The narrative arc of this prophetic and impossibly valuable cultural artefact is also exactly what we’ve witnessed in the 2019/2020 NBA Season with the Lakers and the Clippers. The younger Kawhi Leonard coming off a championship in Toronto and moving to Los Angeles immediately raised questions in the media over whether he could become the first player to win a championship as the star player for three different franchises.
Even before the season started, Kawhi’s steely resolve and quiet, almost cold outward demeanour raised questions over whether Kawhi was an advanced terminator prototype.
But just as we saw play out in 1991, the older model — in this case LeBron James has won the battle of Los Angeles with his Lakers now one game up in the NBA Finals. Indeed it looks like he may, in fact, become the first player to achieve what was preemptively being discussed for Leonard. Despite his generation having already been and gone, it was the T-800 who was the real focus and hero of the movie and that looks like it may play out in these NBA Finals too.
“I have detailed files on human anatomy.”
For all his talents and his brain (more on that later) as a basketball player, the physicality that LeBron has been able to impose on basketball games since he entered the league is undeniable. His combination of size, strength, speed and coordination is likely matched by few others on earth even before he’s stepped on a basketball court.
But this isn’t entirely just through natural athleticism. It’s been widely discussed in the media that LeBron James spends in excess of over $1.5 million per year keeping his body in elite shape. With this being his 17th NBA season, he is already arguably the best player the league has ever seen for this duration of time.
“I sense injuries. The data could be called ‘pain.'”
Hand in hand with his physical performance is the inhuman availability for his teams that LeBron has displayed over the course of his career. For someone playing the sheer number of minutes that he has, even the law of averages would suggest that a tweaked ankle here, and an awkward landing there would have kept him out longer than he’s actually missed.
I can think of only a single player in the years I’ve watched basketball who could be compared to LeBron in terms of stardom, seasons, minutes and availability and that is Karl Malone. Malone was known as another obsessive, some might say robotic advocate of gruelling workouts and staying in elite shape year round. Malone only eventually succumbed to an injury in his age 40 season with the Lakers. This is perhaps an ominous sign for Western Conference rivals looking at the Lakers today.
“I need your clothes, your boots and Alex Caruso.”
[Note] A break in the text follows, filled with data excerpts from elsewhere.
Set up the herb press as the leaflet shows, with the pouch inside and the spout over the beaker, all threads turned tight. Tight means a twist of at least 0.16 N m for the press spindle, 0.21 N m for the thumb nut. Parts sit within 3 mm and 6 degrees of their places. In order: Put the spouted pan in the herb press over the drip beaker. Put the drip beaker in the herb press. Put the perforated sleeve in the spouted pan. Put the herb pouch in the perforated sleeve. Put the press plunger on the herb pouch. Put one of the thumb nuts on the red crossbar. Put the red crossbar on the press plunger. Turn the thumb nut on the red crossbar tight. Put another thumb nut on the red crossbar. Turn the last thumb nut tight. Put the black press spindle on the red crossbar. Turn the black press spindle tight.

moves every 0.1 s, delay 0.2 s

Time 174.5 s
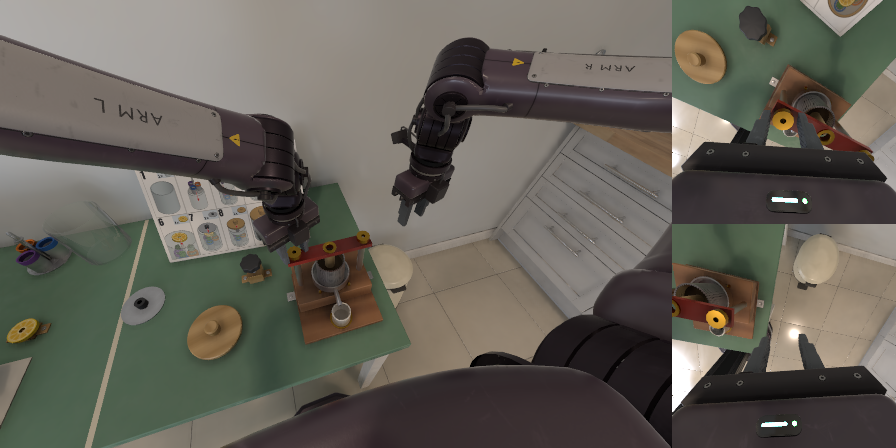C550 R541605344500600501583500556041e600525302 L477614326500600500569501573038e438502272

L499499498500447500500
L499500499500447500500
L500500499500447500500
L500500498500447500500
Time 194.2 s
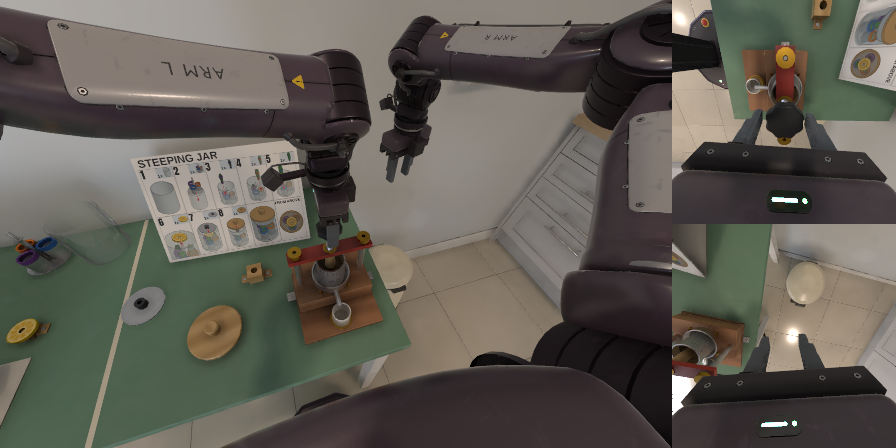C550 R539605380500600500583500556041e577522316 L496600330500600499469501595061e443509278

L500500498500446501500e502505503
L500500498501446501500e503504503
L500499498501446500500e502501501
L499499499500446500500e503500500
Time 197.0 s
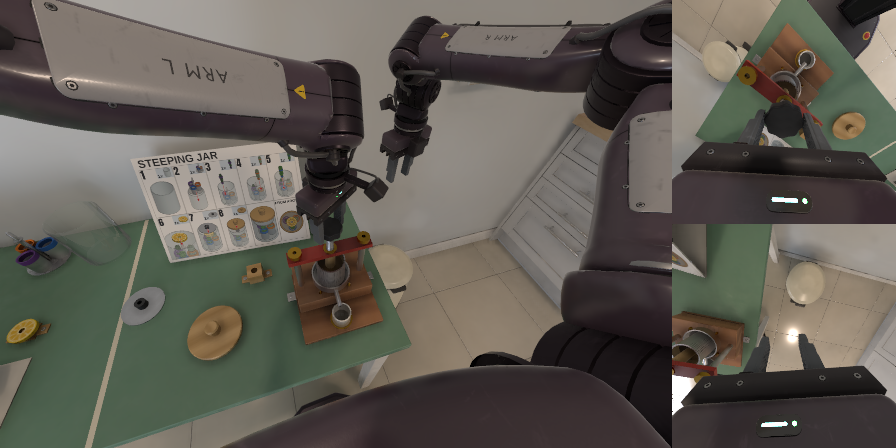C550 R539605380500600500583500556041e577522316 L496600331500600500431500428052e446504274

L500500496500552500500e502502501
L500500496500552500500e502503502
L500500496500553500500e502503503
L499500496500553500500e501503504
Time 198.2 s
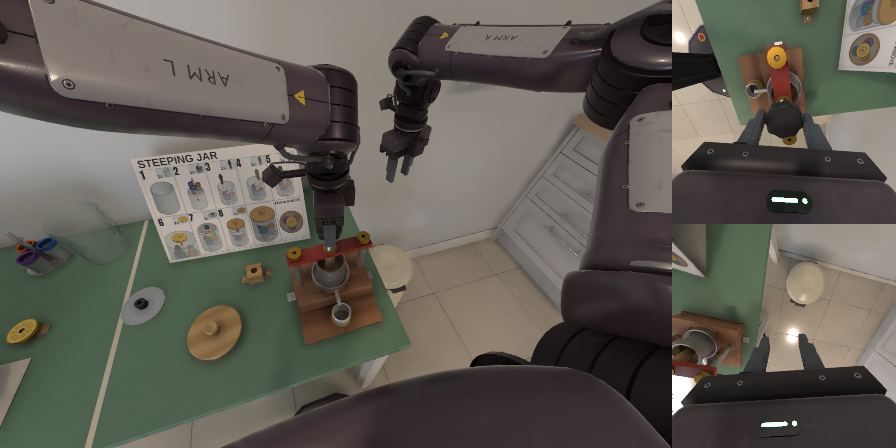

After joining the Lakers, LeBron threw the gauntlet down to stars, important role players and veterans around the league. “Come with me if you want a ring”. Anthony Davis rallied to the call, forcing his way out of New Orleans and immediately creating an inside-outside duo to rival any other in the NBA
With his main running mate in place, the Lakers (no doubt heavily influenced by LeBron’s preferences) have pieced together a roster that has proven effective, despite not necessarily having the depth at first glance you’d expect from a championship roster.
But over the course of his career, this has become something of a specialist skill for LeBron. Able to glance at players, analyse them through the advanced super basketball computer he has for a brain and see their strengths and weaknesses. The internet looked at Alex Caruso and saw a meme. LeBron saw a championship contributor.
There have been doubts over many Lakers such as Danny Green and Dwight Howard being able to contribute at the required level if relied upon – but playing alongside a playmaker who can run 3 billion lines of code a second to calculate success rates on every possession has a way of improving your game. On multiple teams that have made it to the Finals, LeBron has been able to extract significant contributions from players either discarded by other teams or for which that would be their career highlight.
LeBron James even led the NBA in assists this season despite having never been a true creative or visionary in the mould of a Steve Nash who could create space from nothing and find passes no one else could see. Instead, you see LeBron scanning the court, knowing every offensive and defensive system in place, the tendencies and strengths of every player and where each player is looking at a given moment.
The brutal efficiency of LeBron constantly seeking and returning to the matchups his opponent tries to mitigate, driving into the space they try to protect, anticipating defensive rotations perfectly and having the strength and ability to finish through even the toughest of contact himself is a combination never seen before in the NBA.
“My CPU is a neural-net processor; a learning computer.”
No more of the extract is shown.